3 months pregnant with cervical cancer

This winter MCN received a call from the American Cancer Society requesting assistance in getting services for Rosa Morales (not her real name), a pregnant migrant woman at the end of her first trimester. Rosa has cervical cancer.

Rosa, a 36 year old Mexican woman, migrated to the US eight years ago in search of a better life for herself. Rosa is one of the 12 million undocumented immigrants residing in the US. Rosa found a job at a fast food restaurant in California where she met her husband, Frank. He worked harvesting grapes. Frank is here with legal authorization. Frank and Rosa now have two US citizen children and they move periodically in search of better work. The family currently resides in Tennessee.
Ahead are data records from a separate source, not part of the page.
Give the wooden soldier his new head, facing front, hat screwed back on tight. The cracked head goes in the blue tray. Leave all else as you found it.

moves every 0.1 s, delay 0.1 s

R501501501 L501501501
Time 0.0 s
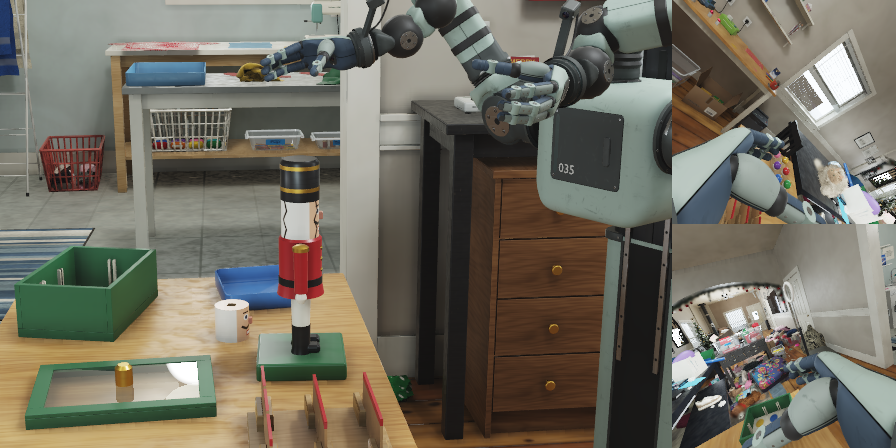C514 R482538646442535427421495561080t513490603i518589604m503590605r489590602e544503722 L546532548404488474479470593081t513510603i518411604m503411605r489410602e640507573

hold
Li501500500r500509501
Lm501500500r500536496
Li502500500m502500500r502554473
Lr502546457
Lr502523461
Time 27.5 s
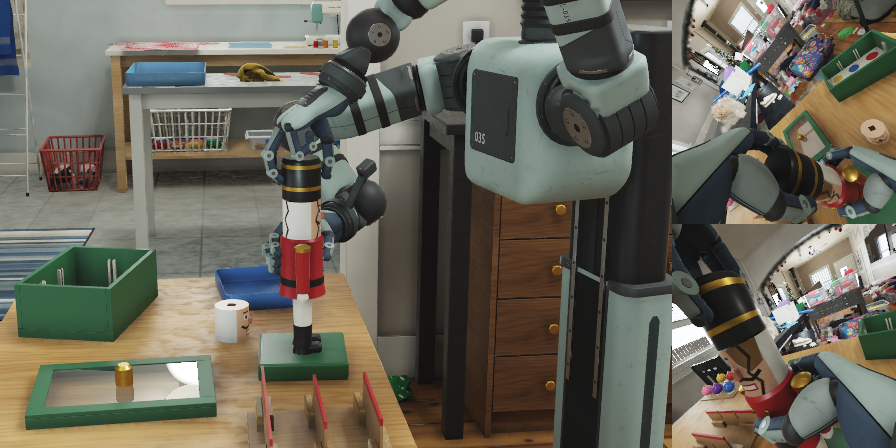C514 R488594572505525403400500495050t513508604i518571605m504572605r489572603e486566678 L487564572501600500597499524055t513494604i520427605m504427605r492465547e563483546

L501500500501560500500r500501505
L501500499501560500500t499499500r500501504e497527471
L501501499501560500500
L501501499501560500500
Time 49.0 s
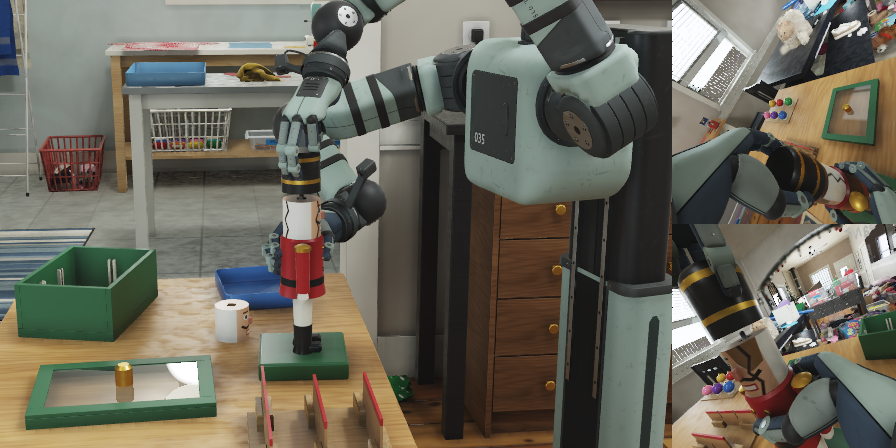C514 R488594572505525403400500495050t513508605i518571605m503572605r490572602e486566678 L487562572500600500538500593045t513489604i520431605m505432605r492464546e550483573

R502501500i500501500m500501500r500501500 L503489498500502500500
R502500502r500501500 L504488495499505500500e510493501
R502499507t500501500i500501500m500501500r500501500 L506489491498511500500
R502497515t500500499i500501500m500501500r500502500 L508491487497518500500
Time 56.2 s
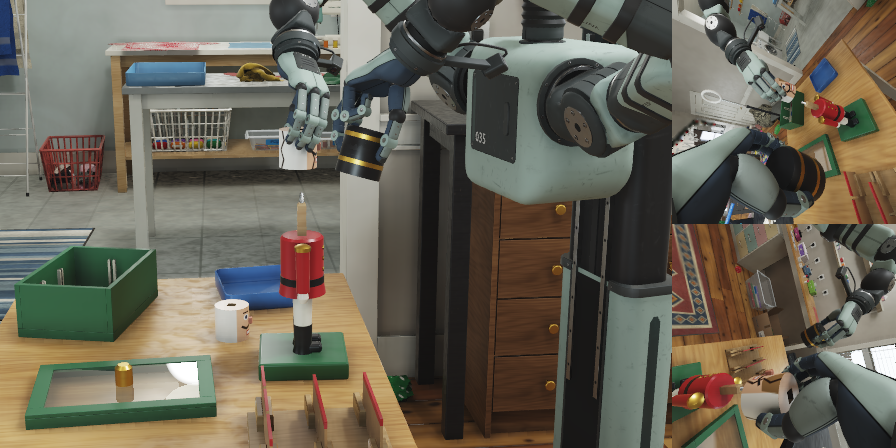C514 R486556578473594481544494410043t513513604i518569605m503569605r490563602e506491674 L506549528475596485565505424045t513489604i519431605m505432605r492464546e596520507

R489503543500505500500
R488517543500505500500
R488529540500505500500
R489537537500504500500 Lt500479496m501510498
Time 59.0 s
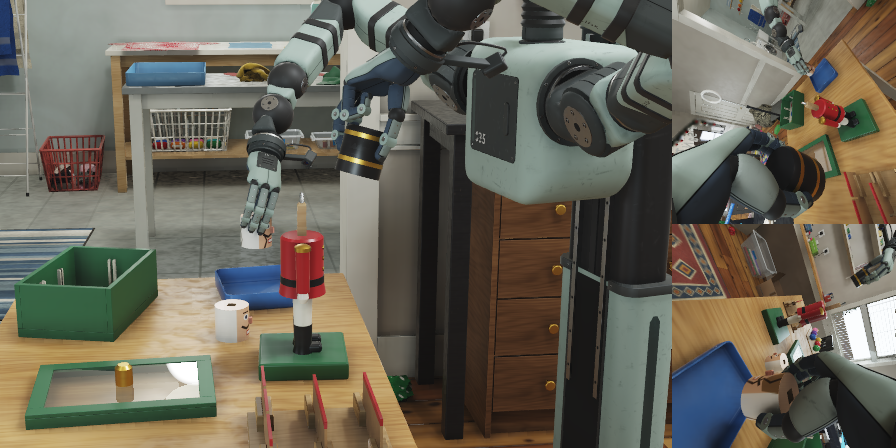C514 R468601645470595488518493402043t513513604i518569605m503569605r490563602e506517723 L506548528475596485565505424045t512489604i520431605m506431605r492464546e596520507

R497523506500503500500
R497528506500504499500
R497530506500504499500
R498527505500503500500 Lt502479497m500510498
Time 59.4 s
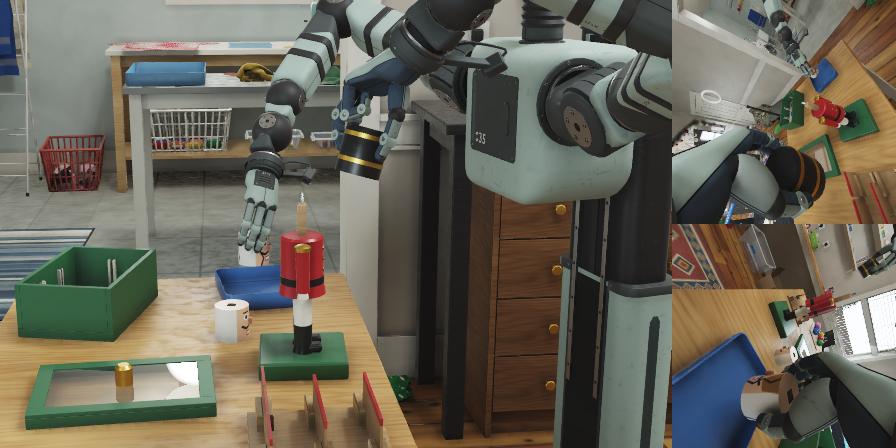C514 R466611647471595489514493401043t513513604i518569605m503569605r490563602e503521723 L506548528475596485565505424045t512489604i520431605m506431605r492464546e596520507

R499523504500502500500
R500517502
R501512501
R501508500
In July of last year, Rosa got a Pap smear at the local health department. The results were abnormal. The health department assisted her in getting a colposcopy that confirmed the presence of cervical cancer, but they had no resources to help her get treatment. Due to the diagnosis, her contraception shots were no longer permitted. Rosa soon became pregnant. Treatment for her cervical cancer is not an option for Rosa until she delivers the baby. Moreover, her cancer makes her a “High Risk” pregnant woman who may only receive care from an ob-gyn physician, as opposed to receiving care at the local health department. The health department and the American Cancer Society could not find a provider to care for Rosa. Few providers would care for a high risk pregnant woman without insurance. And Rosa’s family simply doesn’t earn enough to pay for her healthcare or her insurance.
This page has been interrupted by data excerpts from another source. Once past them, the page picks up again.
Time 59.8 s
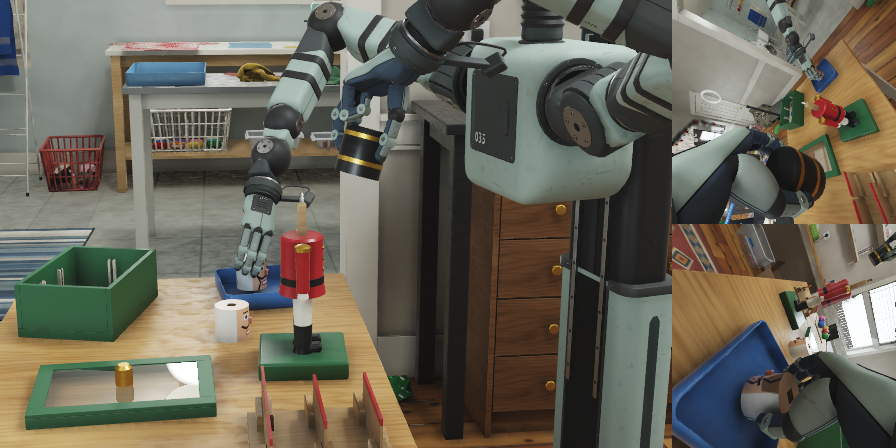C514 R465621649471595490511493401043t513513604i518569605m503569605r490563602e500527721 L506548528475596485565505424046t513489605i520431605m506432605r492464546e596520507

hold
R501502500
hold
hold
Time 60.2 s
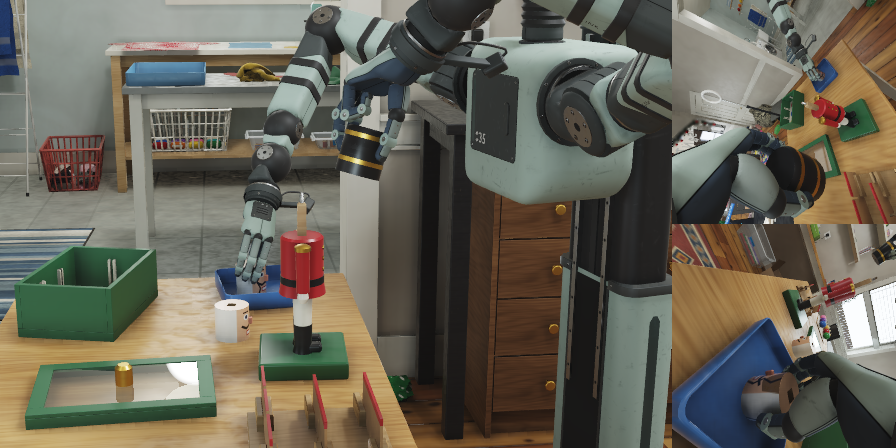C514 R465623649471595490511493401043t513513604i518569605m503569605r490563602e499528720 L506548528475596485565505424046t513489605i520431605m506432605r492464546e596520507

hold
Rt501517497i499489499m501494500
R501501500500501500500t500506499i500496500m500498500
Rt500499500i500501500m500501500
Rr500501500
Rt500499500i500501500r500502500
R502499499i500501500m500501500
Frank is hardworking man who now makes a living at an automobile parts factory. He grosses $400 a week. But after taxes, health insurance payments (for himself and children) and child support to another a son from a previous marriage, Frank brings home $105 a week. Rosa does not qualify for his health care benefits. The family earns too much to qualify for food stamps or Medicaid. There is simply not enough money to pay for Rosa's care. When MCN contacted Rosa and asked about her diet, she cried and explained that often there just wasn't enough money to pay for food. That night she was not cooking anything for dinner.
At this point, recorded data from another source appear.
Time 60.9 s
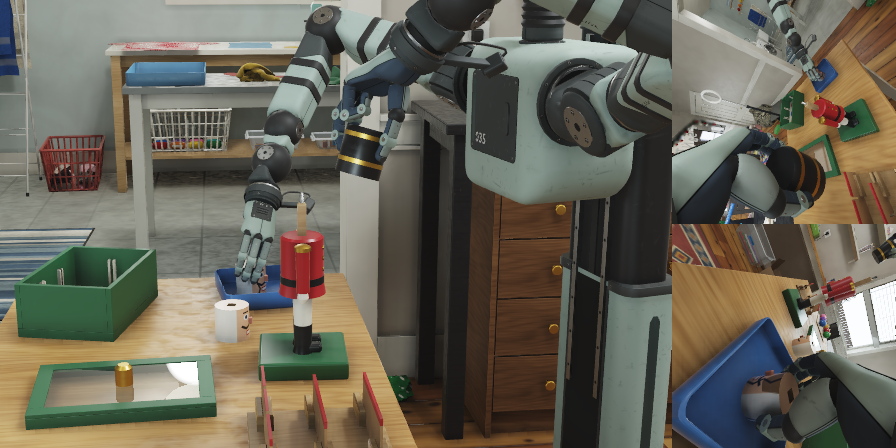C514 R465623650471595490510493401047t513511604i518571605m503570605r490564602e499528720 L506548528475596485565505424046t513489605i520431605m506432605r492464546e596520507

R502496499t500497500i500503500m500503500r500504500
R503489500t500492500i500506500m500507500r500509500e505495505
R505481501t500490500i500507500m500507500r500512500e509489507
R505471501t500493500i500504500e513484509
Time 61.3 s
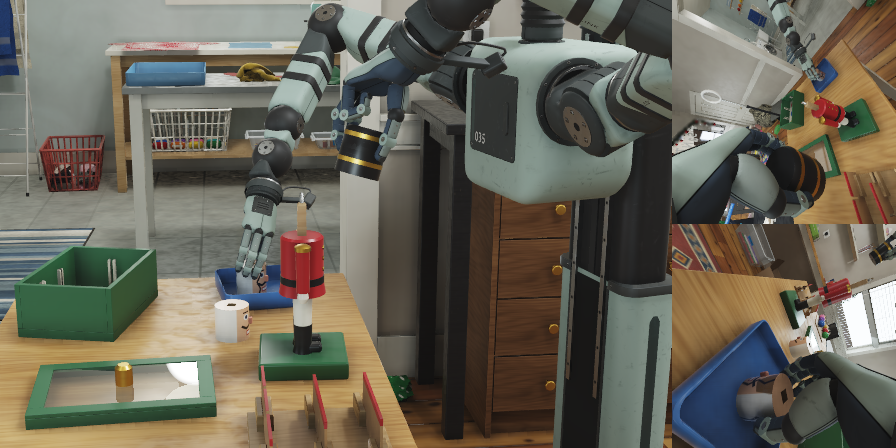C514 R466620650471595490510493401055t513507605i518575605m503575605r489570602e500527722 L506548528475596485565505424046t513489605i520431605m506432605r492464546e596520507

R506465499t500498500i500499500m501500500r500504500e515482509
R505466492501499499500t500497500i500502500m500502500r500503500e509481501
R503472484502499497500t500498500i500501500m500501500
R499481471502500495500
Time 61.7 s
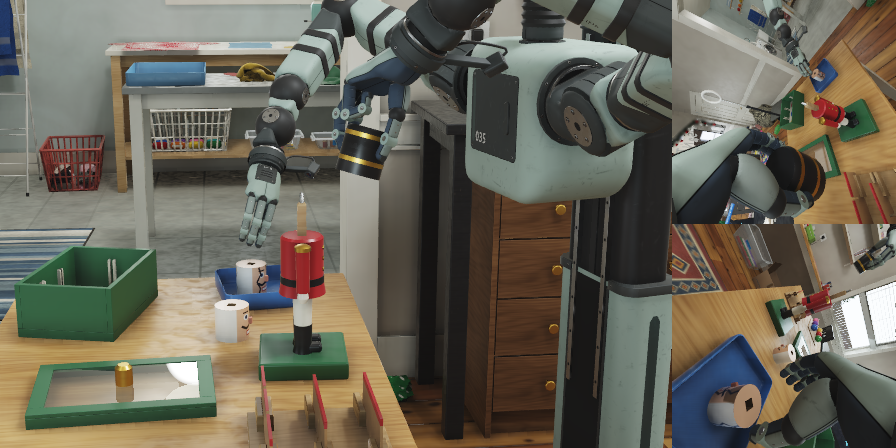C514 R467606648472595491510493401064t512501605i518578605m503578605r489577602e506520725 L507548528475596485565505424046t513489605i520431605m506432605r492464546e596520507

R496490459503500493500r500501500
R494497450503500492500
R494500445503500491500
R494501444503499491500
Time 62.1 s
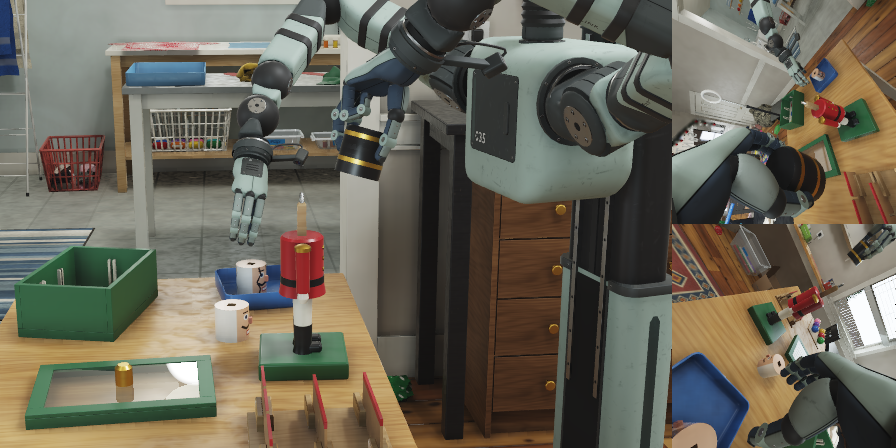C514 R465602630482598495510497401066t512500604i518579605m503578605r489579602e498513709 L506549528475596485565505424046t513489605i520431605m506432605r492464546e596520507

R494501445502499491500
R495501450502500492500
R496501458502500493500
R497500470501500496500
Through MCN's Health Network Program, MCN offered the strong advocacy and groundwork needed to get Rosa healthcare. MCN located a local ob-gyn doctor who agreed to see Rosa for the set amount of $1200. MCN worked to find the funding for Rosa. Harvest of Hope, a national foundation contributed $300 for the first office visit. A local church donated $300 for the second visit and $100 for the ultra sound (the original price was $600 and MCN negotiated lowering the rate). An anonymous friend of MCN donated the reaming $600 for the complete pre-natal care. With the help of the social worker at the health department, MCN also arranged for the delivery of food and clothing for this family.

Thank you for helping MCN help Rosa and family!